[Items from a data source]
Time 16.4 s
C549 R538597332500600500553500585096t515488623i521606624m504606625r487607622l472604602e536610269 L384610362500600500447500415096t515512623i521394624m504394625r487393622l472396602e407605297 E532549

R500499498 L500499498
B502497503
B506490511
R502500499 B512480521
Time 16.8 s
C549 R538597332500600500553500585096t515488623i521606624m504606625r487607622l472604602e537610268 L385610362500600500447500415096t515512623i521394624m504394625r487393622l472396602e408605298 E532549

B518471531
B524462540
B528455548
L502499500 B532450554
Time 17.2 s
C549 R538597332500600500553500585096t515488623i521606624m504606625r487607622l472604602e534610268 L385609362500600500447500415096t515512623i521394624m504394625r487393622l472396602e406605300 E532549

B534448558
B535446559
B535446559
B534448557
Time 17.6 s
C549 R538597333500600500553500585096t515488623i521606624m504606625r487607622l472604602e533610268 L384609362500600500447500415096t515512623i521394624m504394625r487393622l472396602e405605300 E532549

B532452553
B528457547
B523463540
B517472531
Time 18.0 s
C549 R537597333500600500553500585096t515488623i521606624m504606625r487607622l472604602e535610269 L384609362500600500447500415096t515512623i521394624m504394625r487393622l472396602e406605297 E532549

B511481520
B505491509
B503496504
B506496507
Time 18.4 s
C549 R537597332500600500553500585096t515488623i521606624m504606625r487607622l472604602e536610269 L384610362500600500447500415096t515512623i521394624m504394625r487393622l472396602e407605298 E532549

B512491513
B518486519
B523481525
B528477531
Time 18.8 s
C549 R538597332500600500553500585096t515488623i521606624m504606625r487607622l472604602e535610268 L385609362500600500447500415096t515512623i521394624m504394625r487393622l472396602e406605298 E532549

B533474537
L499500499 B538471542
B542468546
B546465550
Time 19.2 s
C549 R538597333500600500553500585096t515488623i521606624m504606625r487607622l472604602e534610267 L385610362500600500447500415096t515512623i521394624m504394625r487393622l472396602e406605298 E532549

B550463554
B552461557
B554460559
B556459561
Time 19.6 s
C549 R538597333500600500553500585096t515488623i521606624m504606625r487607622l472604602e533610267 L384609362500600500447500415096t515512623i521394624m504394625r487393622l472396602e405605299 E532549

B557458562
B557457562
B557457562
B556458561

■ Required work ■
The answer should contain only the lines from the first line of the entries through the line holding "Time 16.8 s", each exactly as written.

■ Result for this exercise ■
Time 16.4 s
C549 R538597332500600500553500585096t515488623i521606624m504606625r487607622l472604602e536610269 L384610362500600500447500415096t515512623i521394624m504394625r487393622l472396602e407605297 E532549

R500499498 L500499498
B502497503
B506490511
R502500499 B512480521
Time 16.8 s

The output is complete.